State Mental Health Services for Young Adults ‘Inadequate’: Report

A state task force, co-chaired by a UConn Health psychiatrist, made nearly 50 recommendations to improve Connecticut’s behavioral health system.

Dr. Daniel Connor addresses the Connecticut legislature on June 17, 2014. (Carolyn Pennington/UConn Health Photo)

Dr. Daniel Connor addresses the Connecticut legislature on June 17, 2014. (Carolyn Pennington/UConn Health Photo)

UConn Health psychiatrist Dr. Daniel Connor, co-chair of the Task Force to Study the Provision of Behavioral Health Services for Young Adults, addresses the Connecticut legislature on Tuesday. (Carolyn Pennington/UConn Health Photo)
UConn Health psychiatrist Dr. Daniel Connor, co-chair of the Task Force to Study the Provision of Behavioral Health Services for Young Adults, addresses the Connecticut legislature on Tuesday. (Carolyn Pennington/UConn Health Photo)

The state’s mental health services are inadequate when it comes to identifying and providing services for young adults suffering from mental illness, according to a legislative task force report.

The Task Force to Study the Provision of Behavioral Health Services for Young Adults, co-chaired by UConn Health psychiatrist Dr. Daniel Connor, released its report Tuesday during a news conference at the Legislative Office Building in Hartford.

The task force made nearly 50 recommendations to improve Connecticut’s mental health system. The recommendations address three main concerns: access to behavioral health services, having enough health care providers to provide those services, and the rights under law for persons with behavioral health issues.

“While there exist areas of excellence in the Connecticut mental health system, overall, the state’s pediatric mental health service doesn’t meet the current need,” said Connor, chief of the Division of Child and Adolescent Psychiatry at UConn Health.

One of the main issues the group focused on was the lack of equal access across payers, including commercial, self-employed, and public insurers. A particular concern is the gap that exists for those who are privately insured.
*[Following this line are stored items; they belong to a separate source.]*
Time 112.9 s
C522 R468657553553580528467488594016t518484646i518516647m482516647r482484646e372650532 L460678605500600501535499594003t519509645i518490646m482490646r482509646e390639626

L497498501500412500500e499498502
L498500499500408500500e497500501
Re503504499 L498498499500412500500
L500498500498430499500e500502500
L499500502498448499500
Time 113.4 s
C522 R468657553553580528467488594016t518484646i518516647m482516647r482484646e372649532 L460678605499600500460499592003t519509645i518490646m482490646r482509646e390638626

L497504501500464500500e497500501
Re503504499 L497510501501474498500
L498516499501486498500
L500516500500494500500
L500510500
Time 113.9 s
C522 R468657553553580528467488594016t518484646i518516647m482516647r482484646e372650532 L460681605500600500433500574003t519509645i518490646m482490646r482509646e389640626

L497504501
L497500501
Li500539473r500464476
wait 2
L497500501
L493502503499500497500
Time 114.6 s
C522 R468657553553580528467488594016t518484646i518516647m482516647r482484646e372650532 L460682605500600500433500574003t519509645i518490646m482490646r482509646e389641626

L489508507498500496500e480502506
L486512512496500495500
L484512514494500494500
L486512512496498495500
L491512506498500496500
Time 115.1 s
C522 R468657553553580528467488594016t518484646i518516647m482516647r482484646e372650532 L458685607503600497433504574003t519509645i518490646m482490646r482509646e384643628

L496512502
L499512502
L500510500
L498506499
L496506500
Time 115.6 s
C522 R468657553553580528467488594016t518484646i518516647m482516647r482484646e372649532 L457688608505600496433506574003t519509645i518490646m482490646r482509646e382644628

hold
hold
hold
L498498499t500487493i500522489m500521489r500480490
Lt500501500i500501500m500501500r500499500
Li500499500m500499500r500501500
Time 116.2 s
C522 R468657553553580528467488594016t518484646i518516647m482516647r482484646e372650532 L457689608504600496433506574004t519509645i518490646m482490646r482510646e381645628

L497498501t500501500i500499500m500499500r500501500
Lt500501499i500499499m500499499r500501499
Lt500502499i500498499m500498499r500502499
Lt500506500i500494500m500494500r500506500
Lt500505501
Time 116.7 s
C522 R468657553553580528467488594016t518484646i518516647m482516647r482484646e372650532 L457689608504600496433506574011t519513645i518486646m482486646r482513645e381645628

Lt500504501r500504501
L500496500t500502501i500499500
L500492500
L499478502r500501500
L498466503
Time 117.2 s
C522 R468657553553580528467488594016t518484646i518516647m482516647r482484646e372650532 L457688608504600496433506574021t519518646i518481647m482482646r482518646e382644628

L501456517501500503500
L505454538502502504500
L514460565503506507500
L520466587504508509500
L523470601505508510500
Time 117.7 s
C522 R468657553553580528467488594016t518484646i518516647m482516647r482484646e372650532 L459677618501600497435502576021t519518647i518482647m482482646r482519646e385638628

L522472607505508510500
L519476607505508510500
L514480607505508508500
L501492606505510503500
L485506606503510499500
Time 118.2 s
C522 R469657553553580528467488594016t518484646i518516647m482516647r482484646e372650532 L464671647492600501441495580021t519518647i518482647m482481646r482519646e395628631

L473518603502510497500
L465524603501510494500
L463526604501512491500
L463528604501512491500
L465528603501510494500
Parents often find it difficult to connect all the necessary services to provide the care their children need.

Mental illness and gun violence

The group also addressed the issue of mental illness and gun violence. “While it appears true that among a small number of people with certain severe mental health disorders, there is a six to seven times greater likelihood of suicide, violence, or self-injury,” said Connor, “it is also true that the vast majority of individuals with mental illness do not in engage in violence in society. Studies show that if mental illness could be entirely eliminated overnight from the population, 90 to 97 percent of violent behaviors in society would remain. Reduction of gun violence in society requires a comprehensive approach.”

The 20-member task force was formed in August 2013 in response to the Sandy Hook shootings and included clinicians, treatment providers, and representatives from the insurance industry.

In Connecticut, about 10 percent of adolescents and young adults ages 16 to 25 have experienced at least one episode of a major depressive disorder in the past year. Late adolescence and young adulthood are a high-risk time for onset of major mental illness, including schizophrenia and bipolar illness.

Costs of action, costs of inaction

Speaker of the House Brendan Sharkey said, “The report provides a blueprint for the legislature in the course of the next session and beyond to increase the availability and the access of mental health services in order to provide the kind of support we need in our state, while also reducing the stigma that often comes along with mental health services.”

While the final report includes 47 specific recommendations, overall they aim to accomplish the following goals:

  • Enhance identification of early-onset mental health disorders for Connecticut’s children, adolescents, and young adults.
  • Increase pediatric mental health care provider evaluation and treatment capacity (workforce capacity).
  • Address pediatric mental health care provider quality by enhancing training and expertise in evidence-based evaluation and intervention.
  • Decrease behavioral healthcare system fragmentation.
  • Increase behavioral healthcare ease-of-use for families in need.
  • Enhance mental health capacity in schools to address safety, student behavioral management issues, and early identification and treatment.
  • Continue discussion on involuntary outpatient commitment laws in Connecticut.

The task force members admit the package of recommendations is complex and will be costly to implement. But Connor says without major changes in the state’s behavioral health system, the costs will be even higher. Those include direct costs for police, courts, special education, and health care, as well as indirect costs, such as lost productivity.

The task force’s report and recommendations will be passed along to state lawmakers for action in the next legislative session.